Background
A nod makes you just as guilty
Last year, 43 students from the Mexican town of Iguala disappeared. Last Monday, their families and their fellow students visited Leiden. “The Mexican government uses the cártel violence as a cover for getting rid of political opponents.”
Bart Braun
Wednesday 3 June 2015
“Who will ask them to bring back our students? Please listen with your hearts: we want justice!”

(Het originele Nederlandse artikel staat hier)

Last year, on 26 September, about 100 students from the Mexican Ayotzinapa teacher –training college took three buses and drove to the town of Iguala. On the way, they were stopped by the local police, who went off with 43 of the students. Most of the students are still missing. One was discovered the next day, without any skin on his skull – brutality is the trademark of the drugs cártels that rule supreme in Mexico. A collection of body parts was found a few weeks later. One of those bodies has been identified as one of the missing students.

About eighty people have been arrested in connection with the case, including the mayor of Iguala and his wife, the local chief of police, around forty police officers and members of Guerreros Unidos, the local cártel. As far as the government is concerned, the case is closed.

However, the surviving students and the relatives of the missing 43 students are not satisfied: the justice department has declared that the entire group is dead, on the basis of a statement made by one Guerrero after his arrest. Normally, bloodthirsty gangsters are not reliable witnesses. Besides, the confession followed torture – increasingly common in Mexico. Are the remaining 41 students really dead? Have all the guilty parties been arrested?

“If you nod along with the official version, you are just as guilty”, Ayotzinapa student Omar Garcia recently told a packed audience in Leiden’s Academiegebouw. Garcia escaped by sheer luck: he was in one of the three buses but the police vans were too full to take him too. Amnesty International invited him and other Ayotzinapa-survivors to tour Europe. They hope that the Netherlands, an important trading partner and the host of the International Criminal Court, can urge Mexico to improve human rights in general and more specifically, enforce the conclusion of law in Iguala.

However, a much larger problem is that this kind of incident is not very incidental. The search for the students was hampered by the fact that several mass graves were discovered in the environs of Iguala. Something far more frightening is going on besides gang violence, explained José Carlos Aguiar from Latin American Studies. “The Mexican authorities use cártel violence as a cover to get rid of political opponents.”

The Ayotzinapa students are indígenas: descendents of Mexico’s original inhabitants. They were expressing support for their own tier of government for their community.
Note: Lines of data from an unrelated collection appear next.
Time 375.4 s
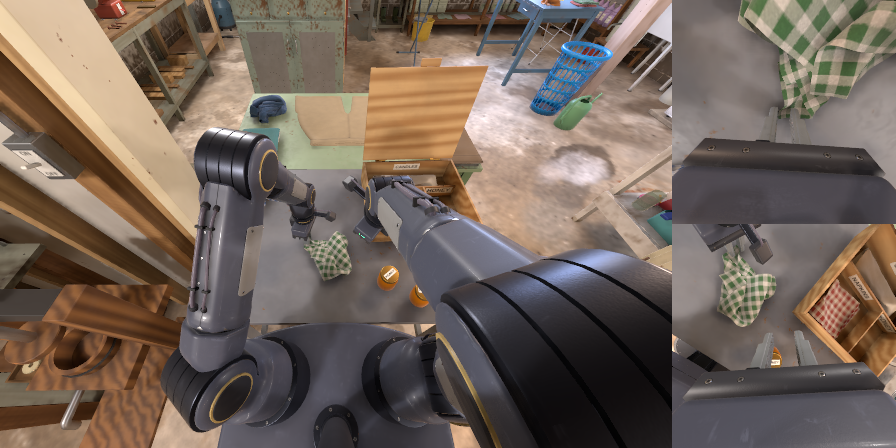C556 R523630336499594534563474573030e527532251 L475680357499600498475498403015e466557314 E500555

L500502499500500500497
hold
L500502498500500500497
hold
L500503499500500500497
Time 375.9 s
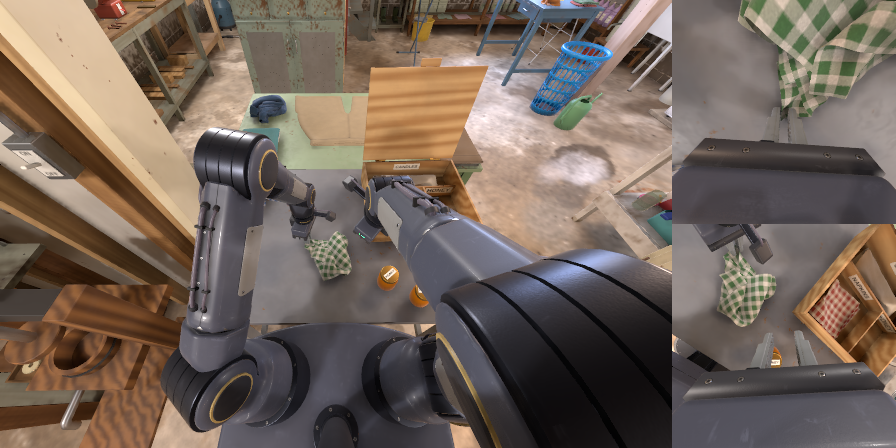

“There have been several bloodbaths against indígenas activists in the last decade, instigated by the local mayor, the army or the police. The federal government can’t or won’t intervene. The popularity of President Peña Nieto has never been so low and the violence, corruption and impunity are spiralling out of control. Mexico doesn’t have a legitimate government anymore,” Aguiar added.

“Who will ask them to bring back our students? Please listen with your hearts,” Garcia begged the audience: “We want justice.” Supporters in the audience responded by sticking their fists in the air: “Justicia!